The core evaluation logic (scoring, reporting, safety scanning) is platform-agnostic. Only the trigger evaluation script requires platform-specific adapters.

Requirements

  • AI CLI (optional): The trigger evaluation script (scripts/run_trigger_eval.py) can launch platform-specific CLI commands to test skill activation. Pass --platform to select the backend (default: auto-detect). Supported: claude, cursor, codex, openclaw.
  • File system access: Trigger probes temporarily write to the platform's skill directory and clean up after completion. Skill names are sanitized to prevent path traversal.
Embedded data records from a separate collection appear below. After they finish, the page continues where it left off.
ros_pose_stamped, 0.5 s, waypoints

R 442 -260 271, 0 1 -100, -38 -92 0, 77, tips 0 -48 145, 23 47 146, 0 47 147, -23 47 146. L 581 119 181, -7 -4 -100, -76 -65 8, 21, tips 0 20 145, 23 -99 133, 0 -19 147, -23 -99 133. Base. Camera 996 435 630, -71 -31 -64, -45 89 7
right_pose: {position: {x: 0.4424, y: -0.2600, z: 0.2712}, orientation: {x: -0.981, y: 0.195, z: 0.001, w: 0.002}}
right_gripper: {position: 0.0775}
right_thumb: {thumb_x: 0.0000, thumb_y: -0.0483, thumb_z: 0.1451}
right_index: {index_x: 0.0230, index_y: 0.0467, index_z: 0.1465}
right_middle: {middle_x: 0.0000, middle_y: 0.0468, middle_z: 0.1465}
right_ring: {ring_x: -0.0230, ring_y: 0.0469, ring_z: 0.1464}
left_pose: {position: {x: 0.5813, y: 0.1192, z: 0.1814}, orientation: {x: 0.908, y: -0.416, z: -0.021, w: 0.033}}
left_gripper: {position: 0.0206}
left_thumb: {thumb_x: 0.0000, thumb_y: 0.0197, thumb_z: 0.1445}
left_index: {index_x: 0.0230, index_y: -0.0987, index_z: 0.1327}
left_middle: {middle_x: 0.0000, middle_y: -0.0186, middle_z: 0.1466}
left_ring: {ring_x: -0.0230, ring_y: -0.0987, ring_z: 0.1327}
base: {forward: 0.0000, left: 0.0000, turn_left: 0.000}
Sandboxing Recommendations

  • Run in a disposable workspace when evaluating unknown or untrusted skills. Evaluated skills are treated as untrusted data — their SKILL.md content may contain adversarial instructions or prompt-injection text.
  • Do not grant unnecessary tools or credentials to the evaluation environment. The evaluator reads skill instructions but does not need network access, secrets, or elevated permissions beyond what the test cases require.
  • HTML reports escape all interpolated values from evaluated skill outputs using html.escape(). Nonetheless, review generated reports in a sandboxed browser context when evaluating skills from unknown sources.